Robo Recallにおいて、音の定位感はプレイしていて特に気になることはありませんでした。敵のロボットが来る方向も音で分かりますし、後ろに回り込まれたこともきちんと認識できます。
音ゲーであるBeat Saberをプレイしていても破綻はありません。E500は音楽用途では平凡ではありますが、ゲームのBGMとしてならではそんなに不満は無いかな、といったところです。
映像鑑賞
SkyBox Playerでライブ映像を鑑賞する際には、音楽の場合と同じような感想を持ちましたが、Oculus Quest自体のオーディオ性能が低いこともあって、そこまで顕著な差を感じにくかったです。
ホワイトノイズの差
Oculus Questはホワイトノイズが割と目立つのですが、E500は感度が低いこともあって他のイヤホンより若干ホワイトノイズが控えめに感じられました。この点は良いポイントではないかと思います。
まとめと結論
E500は評判に違わず高い性能を持ち、コストパフォーマンスが高いイヤホンであると言えます。約2000円という限られたコストの中でパラメータをVR・バイノーラル寄りに振ってあるようで、最適化されているという売り文句は伊達では無いです。特にイヤホンにこだわりが無い場合は、かなり良い製品なのでは無いかと思います。
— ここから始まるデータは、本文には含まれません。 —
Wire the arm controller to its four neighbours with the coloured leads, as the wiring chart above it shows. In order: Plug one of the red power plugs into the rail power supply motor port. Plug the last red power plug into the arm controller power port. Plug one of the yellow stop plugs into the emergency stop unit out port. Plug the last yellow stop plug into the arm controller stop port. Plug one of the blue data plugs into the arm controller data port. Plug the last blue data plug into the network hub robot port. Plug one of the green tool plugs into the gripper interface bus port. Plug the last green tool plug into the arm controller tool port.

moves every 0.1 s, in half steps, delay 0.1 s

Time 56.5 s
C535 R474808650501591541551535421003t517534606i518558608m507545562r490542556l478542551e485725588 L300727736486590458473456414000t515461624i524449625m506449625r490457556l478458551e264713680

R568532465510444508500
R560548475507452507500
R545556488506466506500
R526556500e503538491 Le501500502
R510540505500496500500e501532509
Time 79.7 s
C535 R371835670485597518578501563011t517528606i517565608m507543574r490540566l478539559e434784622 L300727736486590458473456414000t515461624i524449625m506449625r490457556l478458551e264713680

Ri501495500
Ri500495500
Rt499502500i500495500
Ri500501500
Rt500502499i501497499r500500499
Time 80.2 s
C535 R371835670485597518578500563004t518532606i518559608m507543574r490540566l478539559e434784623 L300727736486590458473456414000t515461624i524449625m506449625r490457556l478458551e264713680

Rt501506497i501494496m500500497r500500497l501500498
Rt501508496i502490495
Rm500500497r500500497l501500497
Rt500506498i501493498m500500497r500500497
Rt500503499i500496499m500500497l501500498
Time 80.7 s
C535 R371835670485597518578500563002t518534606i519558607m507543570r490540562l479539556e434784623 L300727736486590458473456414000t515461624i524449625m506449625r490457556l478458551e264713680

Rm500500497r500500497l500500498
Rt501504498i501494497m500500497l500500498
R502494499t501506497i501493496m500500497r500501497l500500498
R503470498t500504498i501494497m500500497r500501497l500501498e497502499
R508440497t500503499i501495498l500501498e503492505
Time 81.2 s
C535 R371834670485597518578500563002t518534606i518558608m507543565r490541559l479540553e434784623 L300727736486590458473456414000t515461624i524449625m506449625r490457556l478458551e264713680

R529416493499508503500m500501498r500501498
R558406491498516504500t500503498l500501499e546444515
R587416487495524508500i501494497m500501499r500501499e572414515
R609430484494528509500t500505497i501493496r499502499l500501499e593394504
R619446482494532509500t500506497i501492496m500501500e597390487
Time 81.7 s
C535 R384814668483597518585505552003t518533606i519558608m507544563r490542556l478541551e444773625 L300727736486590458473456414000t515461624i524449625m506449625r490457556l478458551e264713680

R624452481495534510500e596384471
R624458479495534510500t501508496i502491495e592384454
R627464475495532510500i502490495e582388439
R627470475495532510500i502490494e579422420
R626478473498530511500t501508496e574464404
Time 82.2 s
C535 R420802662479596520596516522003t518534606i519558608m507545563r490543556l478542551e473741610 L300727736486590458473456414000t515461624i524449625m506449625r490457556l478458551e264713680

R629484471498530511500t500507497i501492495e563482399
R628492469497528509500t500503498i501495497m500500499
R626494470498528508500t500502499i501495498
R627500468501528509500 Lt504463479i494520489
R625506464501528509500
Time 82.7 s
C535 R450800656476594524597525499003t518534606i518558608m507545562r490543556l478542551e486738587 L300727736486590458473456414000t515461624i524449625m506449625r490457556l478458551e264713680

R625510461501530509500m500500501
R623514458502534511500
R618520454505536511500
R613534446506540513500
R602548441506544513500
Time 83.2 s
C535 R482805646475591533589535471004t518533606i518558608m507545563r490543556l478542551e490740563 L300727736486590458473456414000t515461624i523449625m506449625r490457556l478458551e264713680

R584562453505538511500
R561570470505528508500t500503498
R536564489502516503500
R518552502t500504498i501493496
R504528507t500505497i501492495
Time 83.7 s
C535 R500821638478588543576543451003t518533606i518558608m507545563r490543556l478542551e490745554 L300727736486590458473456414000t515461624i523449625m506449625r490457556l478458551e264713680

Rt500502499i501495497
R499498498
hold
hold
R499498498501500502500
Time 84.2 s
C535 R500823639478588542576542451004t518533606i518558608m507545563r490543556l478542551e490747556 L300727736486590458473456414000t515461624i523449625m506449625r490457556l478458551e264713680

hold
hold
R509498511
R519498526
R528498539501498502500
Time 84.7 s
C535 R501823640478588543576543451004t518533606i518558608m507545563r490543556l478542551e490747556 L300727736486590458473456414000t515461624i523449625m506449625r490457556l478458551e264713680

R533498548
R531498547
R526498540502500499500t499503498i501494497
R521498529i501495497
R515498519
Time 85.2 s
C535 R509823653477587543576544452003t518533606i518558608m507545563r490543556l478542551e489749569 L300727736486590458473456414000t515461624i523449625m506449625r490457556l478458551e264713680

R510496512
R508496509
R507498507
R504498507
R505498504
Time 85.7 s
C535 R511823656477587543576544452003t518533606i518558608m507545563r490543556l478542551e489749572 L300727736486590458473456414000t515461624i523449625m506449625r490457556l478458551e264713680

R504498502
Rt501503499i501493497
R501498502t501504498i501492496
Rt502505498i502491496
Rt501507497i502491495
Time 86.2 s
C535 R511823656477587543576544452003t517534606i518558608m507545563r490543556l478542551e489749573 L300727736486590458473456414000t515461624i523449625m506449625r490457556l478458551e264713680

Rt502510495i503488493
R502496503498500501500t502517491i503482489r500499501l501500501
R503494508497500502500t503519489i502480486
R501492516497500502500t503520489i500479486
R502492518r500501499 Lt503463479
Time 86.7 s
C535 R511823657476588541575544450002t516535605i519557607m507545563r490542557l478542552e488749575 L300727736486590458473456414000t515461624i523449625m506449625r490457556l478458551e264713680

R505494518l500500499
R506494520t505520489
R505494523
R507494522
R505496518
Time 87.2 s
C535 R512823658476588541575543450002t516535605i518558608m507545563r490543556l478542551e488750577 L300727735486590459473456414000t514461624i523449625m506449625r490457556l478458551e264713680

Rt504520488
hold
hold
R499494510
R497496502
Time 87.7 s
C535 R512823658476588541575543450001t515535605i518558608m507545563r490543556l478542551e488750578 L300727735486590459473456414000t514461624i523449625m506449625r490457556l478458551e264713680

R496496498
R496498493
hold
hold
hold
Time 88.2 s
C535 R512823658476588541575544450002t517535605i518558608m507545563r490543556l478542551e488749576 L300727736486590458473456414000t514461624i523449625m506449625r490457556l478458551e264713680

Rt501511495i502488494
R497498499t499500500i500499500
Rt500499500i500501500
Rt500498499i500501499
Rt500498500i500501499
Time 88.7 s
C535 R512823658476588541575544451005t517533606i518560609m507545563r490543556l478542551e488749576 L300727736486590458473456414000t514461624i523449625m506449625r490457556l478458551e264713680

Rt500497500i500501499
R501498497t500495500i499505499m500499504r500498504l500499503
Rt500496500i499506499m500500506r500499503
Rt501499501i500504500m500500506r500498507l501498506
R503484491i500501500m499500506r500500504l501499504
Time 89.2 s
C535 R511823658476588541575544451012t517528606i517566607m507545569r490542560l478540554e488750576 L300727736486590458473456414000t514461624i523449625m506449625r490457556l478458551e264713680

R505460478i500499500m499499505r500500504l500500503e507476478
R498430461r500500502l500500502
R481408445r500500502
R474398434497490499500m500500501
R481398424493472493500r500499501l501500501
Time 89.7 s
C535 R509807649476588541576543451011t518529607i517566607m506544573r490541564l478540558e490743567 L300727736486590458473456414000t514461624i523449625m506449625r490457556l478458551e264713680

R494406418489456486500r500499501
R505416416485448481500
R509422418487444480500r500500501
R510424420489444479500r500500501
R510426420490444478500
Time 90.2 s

一方で、音楽を単に聴いたり映画を見たりする用途においては、上位機種のE2000/E3000との実力差を感じました。価格差の分の違いはあるわけでは無いのですが、中音~高音の解像度や抜け具合の差は使っていて気なります。
E500はVR用途に限れば上位モデルを覆しているのか?と言われるとそれも微妙なところです。確かにE500のサンプル動画についてはE500の方がより自然な印象を受けるのですが、実際にVRのアプリをいくつか試した分には、E2000もVR用として十分すぎる特性を持っています。
というわけで、スマートフォンやポータブルプレイヤーでも使えるイヤホンが欲しい、Oculus Questでは映像を鑑賞する機会が多い、ということであればE500ではなく、もう少しお金を出してE2000/E3000を買った方が総合的な満足度は高そうです。私はこの選択をオススメします。
Oculus Quest・Oculus Go等専用でつなぎっぱなしにするイヤホンが欲しい、イヤホンにそこまでコストをかけたくない場合、E500はかなり良いと思います。